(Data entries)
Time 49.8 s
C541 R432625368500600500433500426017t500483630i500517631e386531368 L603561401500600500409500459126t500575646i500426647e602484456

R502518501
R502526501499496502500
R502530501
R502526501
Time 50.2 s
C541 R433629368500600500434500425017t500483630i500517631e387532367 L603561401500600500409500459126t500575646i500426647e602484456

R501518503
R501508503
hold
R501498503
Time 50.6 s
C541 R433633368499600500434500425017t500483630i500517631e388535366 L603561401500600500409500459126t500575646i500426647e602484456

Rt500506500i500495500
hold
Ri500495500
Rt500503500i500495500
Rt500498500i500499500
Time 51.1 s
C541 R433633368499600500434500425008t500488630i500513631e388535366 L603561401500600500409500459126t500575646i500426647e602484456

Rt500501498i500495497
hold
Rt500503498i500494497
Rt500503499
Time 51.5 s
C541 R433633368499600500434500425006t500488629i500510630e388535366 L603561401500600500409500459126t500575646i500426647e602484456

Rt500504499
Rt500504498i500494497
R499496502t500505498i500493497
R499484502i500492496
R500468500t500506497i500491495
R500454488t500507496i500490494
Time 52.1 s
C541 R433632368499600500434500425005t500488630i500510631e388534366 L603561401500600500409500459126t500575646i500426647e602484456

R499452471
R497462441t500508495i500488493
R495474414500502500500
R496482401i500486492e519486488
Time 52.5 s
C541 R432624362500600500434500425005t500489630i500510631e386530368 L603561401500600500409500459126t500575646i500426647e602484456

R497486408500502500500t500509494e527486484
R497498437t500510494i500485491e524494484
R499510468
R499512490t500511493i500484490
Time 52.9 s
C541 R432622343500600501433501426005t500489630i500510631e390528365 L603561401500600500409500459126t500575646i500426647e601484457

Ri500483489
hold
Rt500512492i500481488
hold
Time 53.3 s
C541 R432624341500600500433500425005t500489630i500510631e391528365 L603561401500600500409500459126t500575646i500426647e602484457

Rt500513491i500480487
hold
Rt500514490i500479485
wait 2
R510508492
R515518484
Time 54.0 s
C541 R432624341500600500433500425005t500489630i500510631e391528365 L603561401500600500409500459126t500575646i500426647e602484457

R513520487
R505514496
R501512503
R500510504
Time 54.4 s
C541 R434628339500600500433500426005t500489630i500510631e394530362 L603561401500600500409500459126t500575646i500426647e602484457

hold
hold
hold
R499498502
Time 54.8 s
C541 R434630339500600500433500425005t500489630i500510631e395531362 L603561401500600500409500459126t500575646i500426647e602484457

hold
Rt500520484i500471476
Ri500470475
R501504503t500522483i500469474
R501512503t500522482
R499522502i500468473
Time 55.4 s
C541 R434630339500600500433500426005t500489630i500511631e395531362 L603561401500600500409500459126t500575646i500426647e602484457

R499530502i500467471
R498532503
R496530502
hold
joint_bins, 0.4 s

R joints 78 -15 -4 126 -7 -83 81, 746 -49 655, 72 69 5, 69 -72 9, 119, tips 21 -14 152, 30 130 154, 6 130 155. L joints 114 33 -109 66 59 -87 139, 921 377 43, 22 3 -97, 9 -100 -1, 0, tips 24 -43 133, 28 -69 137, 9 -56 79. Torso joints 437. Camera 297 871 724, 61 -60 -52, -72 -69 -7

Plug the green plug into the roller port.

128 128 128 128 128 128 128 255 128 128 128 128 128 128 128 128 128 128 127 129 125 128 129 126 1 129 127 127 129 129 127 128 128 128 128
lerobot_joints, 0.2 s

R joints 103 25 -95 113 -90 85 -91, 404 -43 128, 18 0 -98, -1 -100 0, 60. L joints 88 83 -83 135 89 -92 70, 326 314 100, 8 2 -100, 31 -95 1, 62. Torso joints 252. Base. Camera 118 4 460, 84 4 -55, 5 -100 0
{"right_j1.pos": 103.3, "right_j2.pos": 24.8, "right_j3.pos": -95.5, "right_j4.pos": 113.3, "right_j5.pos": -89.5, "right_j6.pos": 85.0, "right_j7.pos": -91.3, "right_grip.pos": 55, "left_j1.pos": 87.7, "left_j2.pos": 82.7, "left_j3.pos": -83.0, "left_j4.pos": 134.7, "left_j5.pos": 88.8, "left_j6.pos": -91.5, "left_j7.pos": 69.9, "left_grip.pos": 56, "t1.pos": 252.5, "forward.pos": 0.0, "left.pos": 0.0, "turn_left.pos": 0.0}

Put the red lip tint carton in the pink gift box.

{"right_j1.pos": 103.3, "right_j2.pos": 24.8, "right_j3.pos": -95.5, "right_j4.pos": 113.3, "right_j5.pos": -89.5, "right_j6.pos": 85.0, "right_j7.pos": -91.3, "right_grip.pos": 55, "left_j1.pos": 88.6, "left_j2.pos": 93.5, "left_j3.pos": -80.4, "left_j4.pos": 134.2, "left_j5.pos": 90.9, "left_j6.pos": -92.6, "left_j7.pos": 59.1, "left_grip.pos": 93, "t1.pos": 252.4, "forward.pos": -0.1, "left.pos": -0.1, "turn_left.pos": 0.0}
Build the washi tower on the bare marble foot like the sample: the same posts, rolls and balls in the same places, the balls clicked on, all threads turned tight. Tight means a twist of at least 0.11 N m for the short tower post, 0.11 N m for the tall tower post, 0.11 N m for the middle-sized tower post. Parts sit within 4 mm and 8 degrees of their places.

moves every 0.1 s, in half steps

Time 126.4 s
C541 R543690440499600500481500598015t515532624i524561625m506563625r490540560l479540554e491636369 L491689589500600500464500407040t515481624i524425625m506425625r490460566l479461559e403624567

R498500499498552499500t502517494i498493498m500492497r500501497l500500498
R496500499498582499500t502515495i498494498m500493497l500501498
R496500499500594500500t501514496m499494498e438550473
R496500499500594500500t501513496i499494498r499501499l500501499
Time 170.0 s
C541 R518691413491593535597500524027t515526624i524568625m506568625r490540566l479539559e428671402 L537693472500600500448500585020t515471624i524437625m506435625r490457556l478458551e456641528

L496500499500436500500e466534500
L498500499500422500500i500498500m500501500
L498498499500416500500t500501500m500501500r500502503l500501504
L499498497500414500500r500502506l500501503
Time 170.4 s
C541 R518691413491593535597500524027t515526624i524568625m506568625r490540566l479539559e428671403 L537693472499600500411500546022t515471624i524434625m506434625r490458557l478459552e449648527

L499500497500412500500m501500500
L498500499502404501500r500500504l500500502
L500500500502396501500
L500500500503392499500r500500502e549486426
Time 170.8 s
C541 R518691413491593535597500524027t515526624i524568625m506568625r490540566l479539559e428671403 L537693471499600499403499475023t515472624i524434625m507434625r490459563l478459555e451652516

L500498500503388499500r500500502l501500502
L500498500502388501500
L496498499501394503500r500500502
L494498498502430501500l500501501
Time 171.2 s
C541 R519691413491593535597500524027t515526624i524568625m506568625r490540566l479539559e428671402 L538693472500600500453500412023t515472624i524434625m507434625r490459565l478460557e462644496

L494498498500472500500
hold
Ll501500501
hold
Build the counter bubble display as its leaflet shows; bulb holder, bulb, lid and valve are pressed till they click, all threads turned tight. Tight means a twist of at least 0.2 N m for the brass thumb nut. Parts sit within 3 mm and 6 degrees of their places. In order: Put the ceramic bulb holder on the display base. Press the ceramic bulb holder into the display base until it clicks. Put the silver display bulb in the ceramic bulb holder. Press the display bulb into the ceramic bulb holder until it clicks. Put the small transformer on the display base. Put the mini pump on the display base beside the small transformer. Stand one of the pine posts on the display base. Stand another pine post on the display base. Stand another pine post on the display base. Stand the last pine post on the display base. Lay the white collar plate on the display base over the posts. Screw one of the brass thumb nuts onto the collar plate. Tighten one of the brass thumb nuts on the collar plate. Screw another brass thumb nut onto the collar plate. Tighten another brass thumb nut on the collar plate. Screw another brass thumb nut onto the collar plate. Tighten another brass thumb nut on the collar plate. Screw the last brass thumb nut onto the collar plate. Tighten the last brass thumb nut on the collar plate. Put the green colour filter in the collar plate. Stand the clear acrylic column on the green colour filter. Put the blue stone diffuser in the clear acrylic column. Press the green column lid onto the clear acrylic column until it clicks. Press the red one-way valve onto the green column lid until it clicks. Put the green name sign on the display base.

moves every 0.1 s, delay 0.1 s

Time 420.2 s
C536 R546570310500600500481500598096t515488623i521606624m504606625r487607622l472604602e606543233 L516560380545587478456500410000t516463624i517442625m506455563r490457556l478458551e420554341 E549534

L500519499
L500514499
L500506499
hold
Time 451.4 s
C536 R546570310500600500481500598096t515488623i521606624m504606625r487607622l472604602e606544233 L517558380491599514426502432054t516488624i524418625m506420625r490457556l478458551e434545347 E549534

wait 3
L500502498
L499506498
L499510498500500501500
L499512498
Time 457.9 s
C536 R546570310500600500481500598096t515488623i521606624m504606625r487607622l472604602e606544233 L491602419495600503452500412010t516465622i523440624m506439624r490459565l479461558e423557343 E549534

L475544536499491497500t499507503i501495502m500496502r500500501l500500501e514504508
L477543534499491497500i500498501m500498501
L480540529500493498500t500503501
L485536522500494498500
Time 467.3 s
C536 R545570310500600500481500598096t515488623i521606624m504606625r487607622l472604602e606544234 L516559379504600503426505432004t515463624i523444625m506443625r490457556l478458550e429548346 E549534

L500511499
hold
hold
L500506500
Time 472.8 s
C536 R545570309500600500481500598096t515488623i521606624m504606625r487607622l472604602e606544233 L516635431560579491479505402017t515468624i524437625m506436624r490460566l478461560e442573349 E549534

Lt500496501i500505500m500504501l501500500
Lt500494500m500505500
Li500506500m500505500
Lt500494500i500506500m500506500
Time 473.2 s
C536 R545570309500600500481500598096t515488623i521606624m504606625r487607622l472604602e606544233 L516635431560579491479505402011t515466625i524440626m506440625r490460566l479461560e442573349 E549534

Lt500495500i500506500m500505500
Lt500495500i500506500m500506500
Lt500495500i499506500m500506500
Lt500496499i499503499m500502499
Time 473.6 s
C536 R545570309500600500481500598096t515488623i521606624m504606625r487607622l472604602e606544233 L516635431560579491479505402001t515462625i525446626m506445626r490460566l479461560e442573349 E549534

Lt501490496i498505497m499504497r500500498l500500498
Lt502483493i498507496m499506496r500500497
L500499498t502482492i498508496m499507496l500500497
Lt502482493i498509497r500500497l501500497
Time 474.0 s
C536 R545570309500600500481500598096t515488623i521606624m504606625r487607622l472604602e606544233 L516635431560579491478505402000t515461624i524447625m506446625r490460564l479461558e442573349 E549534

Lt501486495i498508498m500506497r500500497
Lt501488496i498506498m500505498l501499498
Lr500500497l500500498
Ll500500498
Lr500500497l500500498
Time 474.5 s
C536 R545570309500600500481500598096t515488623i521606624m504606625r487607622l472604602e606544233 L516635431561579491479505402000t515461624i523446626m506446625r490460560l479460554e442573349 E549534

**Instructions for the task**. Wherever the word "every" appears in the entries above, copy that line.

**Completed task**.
moves every 0.1 s, in half steps
moves every 0.1 s, delay 0.1 s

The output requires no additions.